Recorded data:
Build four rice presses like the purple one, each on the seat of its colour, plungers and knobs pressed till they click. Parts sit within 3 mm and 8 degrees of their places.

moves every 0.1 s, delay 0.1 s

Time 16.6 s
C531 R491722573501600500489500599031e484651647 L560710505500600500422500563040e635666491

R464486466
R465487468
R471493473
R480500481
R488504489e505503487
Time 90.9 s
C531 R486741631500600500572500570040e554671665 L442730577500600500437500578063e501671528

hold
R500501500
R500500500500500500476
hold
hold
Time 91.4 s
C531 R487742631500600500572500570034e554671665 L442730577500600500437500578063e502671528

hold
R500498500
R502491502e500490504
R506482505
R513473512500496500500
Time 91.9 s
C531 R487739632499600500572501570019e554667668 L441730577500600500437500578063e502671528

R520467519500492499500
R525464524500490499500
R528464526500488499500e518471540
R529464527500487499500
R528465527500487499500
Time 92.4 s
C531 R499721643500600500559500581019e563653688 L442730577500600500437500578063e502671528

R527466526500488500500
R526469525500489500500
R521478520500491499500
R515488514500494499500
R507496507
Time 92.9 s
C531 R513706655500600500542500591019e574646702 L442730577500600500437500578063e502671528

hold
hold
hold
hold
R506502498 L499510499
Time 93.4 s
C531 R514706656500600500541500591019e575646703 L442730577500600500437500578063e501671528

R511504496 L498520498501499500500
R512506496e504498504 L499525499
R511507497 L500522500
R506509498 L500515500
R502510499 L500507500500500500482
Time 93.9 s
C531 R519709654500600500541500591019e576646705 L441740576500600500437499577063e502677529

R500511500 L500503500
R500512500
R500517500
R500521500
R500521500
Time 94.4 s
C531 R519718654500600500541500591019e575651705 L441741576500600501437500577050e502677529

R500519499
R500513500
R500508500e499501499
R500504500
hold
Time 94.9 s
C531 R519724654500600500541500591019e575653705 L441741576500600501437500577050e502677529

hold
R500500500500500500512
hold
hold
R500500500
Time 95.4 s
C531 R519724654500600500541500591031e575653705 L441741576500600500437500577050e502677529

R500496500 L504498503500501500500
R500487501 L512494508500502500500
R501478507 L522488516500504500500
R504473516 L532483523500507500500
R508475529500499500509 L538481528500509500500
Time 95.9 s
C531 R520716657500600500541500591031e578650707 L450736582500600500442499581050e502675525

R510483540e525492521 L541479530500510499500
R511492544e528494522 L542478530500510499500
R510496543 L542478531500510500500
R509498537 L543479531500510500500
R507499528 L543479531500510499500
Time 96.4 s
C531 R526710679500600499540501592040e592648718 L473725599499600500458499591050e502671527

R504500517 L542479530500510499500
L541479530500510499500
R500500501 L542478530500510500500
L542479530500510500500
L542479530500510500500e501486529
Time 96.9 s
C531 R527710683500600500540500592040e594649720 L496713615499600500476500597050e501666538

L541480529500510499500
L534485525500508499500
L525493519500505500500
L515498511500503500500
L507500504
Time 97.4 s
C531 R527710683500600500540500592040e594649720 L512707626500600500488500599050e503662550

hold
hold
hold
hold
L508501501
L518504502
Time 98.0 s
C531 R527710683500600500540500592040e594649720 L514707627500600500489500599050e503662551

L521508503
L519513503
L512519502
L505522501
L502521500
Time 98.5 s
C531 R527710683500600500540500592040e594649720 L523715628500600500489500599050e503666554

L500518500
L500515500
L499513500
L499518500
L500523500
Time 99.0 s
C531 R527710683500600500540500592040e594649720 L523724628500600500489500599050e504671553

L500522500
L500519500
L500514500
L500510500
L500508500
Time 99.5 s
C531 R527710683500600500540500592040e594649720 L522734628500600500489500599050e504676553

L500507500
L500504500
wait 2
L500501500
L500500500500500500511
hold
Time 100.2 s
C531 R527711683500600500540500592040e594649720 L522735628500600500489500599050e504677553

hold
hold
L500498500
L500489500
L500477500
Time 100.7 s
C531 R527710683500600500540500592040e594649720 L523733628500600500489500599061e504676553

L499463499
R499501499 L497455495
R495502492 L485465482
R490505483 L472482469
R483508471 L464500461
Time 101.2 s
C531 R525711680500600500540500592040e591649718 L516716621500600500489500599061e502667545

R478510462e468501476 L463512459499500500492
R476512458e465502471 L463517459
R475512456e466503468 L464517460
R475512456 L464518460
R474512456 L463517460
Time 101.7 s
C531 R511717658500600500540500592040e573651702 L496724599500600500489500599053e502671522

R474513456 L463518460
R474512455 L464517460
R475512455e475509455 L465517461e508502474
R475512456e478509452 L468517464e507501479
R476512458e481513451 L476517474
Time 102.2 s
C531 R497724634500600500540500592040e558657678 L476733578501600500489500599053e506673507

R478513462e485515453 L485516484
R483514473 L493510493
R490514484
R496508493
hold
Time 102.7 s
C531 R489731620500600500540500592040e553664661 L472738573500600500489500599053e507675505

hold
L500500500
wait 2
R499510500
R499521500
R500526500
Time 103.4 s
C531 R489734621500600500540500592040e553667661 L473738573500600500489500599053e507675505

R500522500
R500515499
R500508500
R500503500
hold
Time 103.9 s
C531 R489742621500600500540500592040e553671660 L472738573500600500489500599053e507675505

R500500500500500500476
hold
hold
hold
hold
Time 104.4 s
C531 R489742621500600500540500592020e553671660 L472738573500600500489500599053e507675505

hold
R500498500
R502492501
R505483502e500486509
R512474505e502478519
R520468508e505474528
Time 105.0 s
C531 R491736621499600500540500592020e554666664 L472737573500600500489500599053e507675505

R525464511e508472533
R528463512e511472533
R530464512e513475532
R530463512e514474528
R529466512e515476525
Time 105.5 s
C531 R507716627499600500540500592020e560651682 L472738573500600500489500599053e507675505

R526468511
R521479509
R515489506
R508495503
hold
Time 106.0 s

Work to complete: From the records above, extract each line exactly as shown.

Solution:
Build four rice presses like the purple one, each on the seat of its colour, plungers and knobs pressed till they click. Parts sit within 3 mm and 8 degrees of their places.

moves every 0.1 s, delay 0.1 s

Time 16.6 s
C531 R491722573501600500489500599031e484651647 L560710505500600500422500563040e635666491

R464486466
R465487468
R471493473
R480500481
R488504489e505503487
Time 90.9 s
C531 R486741631500600500572500570040e554671665 L442730577500600500437500578063e501671528

hold
R500501500
R500500500500500500476
hold
hold
Time 91.4 s
C531 R487742631500600500572500570034e554671665 L442730577500600500437500578063e502671528

hold
R500498500
R502491502e500490504
R506482505
R513473512500496500500
Time 91.9 s
C531 R487739632499600500572501570019e554667668 L441730577500600500437500578063e502671528

R520467519500492499500
R525464524500490499500
R528464526500488499500e518471540
R529464527500487499500
R528465527500487499500
Time 92.4 s
C531 R499721643500600500559500581019e563653688 L442730577500600500437500578063e502671528

R527466526500488500500
R526469525500489500500
R521478520500491499500
R515488514500494499500
R507496507
Time 92.9 s
C531 R513706655500600500542500591019e574646702 L442730577500600500437500578063e502671528

hold
hold
hold
hold
R506502498 L499510499
Time 93.4 s
C531 R514706656500600500541500591019e575646703 L442730577500600500437500578063e501671528

R511504496 L498520498501499500500
R512506496e504498504 L499525499
R511507497 L500522500
R506509498 L500515500
R502510499 L500507500500500500482
Time 93.9 s
C531 R519709654500600500541500591019e576646705 L441740576500600500437499577063e502677529

R500511500 L500503500
R500512500
R500517500
R500521500
R500521500
Time 94.4 s
C531 R519718654500600500541500591019e575651705 L441741576500600501437500577050e502677529

R500519499
R500513500
R500508500e499501499
R500504500
hold
Time 94.9 s
C531 R519724654500600500541500591019e575653705 L441741576500600501437500577050e502677529

hold
R500500500500500500512
hold
hold
R500500500
Time 95.4 s
C531 R519724654500600500541500591031e575653705 L441741576500600500437500577050e502677529

R500496500 L504498503500501500500
R500487501 L512494508500502500500
R501478507 L522488516500504500500
R504473516 L532483523500507500500
R508475529500499500509 L538481528500509500500
Time 95.9 s
C531 R520716657500600500541500591031e578650707 L450736582500600500442499581050e502675525

R510483540e525492521 L541479530500510499500
R511492544e528494522 L542478530500510499500
R510496543 L542478531500510500500
R509498537 L543479531500510500500
R507499528 L543479531500510499500
Time 96.4 s
C531 R526710679500600499540501592040e592648718 L473725599499600500458499591050e502671527

R504500517 L542479530500510499500
L541479530500510499500
R500500501 L542478530500510500500
L542479530500510500500
L542479530500510500500e501486529
Time 96.9 s
C531 R527710683500600500540500592040e594649720 L496713615499600500476500597050e501666538

L541480529500510499500
L534485525500508499500
L525493519500505500500
L515498511500503500500
L507500504
Time 97.4 s
C531 R527710683500600500540500592040e594649720 L512707626500600500488500599050e503662550

hold
hold
hold
hold
L508501501
L518504502
Time 98.0 s
C531 R527710683500600500540500592040e594649720 L514707627500600500489500599050e503662551

L521508503
L519513503
L512519502
L505522501
L502521500
Time 98.5 s
C531 R527710683500600500540500592040e594649720 L523715628500600500489500599050e503666554

L500518500
L500515500
L499513500
L499518500
L500523500
Time 99.0 s
C531 R527710683500600500540500592040e594649720 L523724628500600500489500599050e504671553

L500522500
L500519500
L500514500
L500510500
L500508500
Time 99.5 s
C531 R527710683500600500540500592040e594649720 L522734628500600500489500599050e504676553

L500507500
L500504500
wait 2
L500501500
L500500500500500500511
hold
Time 100.2 s
C531 R527711683500600500540500592040e594649720 L522735628500600500489500599050e504677553

hold
hold
L500498500
L500489500
L500477500
Time 100.7 s
C531 R527710683500600500540500592040e594649720 L523733628500600500489500599061e504676553

L499463499
R499501499 L497455495
R495502492 L485465482
R490505483 L472482469
R483508471 L464500461
Time 101.2 s
C531 R525711680500600500540500592040e591649718 L516716621500600500489500599061e502667545

R478510462e468501476 L463512459499500500492
R476512458e465502471 L463517459
R475512456e466503468 L464517460
R475512456 L464518460
R474512456 L463517460
Time 101.7 s
C531 R511717658500600500540500592040e573651702 L496724599500600500489500599053e502671522

R474513456 L463518460
R474512455 L464517460
R475512455e475509455 L465517461e508502474
R475512456e478509452 L468517464e507501479
R476512458e481513451 L476517474
Time 102.2 s
C531 R497724634500600500540500592040e558657678 L476733578501600500489500599053e506673507

R478513462e485515453 L485516484
R483514473 L493510493
R490514484
R496508493
hold
Time 102.7 s
C531 R489731620500600500540500592040e553664661 L472738573500600500489500599053e507675505

hold
L500500500
wait 2
R499510500
R499521500
R500526500
Time 103.4 s
C531 R489734621500600500540500592040e553667661 L473738573500600500489500599053e507675505

R500522500
R500515499
R500508500
R500503500
hold
Time 103.9 s
C531 R489742621500600500540500592040e553671660 L472738573500600500489500599053e507675505

R500500500500500500476
hold
hold
hold
hold
Time 104.4 s
C531 R489742621500600500540500592020e553671660 L472738573500600500489500599053e507675505

hold
R500498500
R502492501
R505483502e500486509
R512474505e502478519
R520468508e505474528
Time 105.0 s
C531 R491736621499600500540500592020e554666664 L472737573500600500489500599053e507675505

R525464511e508472533
R528463512e511472533
R530464512e513475532
R530463512e514474528
R529466512e515476525
Time 105.5 s
C531 R507716627499600500540500592020e560651682 L472738573500600500489500599053e507675505

R526468511
R521479509
R515489506
R508495503
hold
Time 106.0 s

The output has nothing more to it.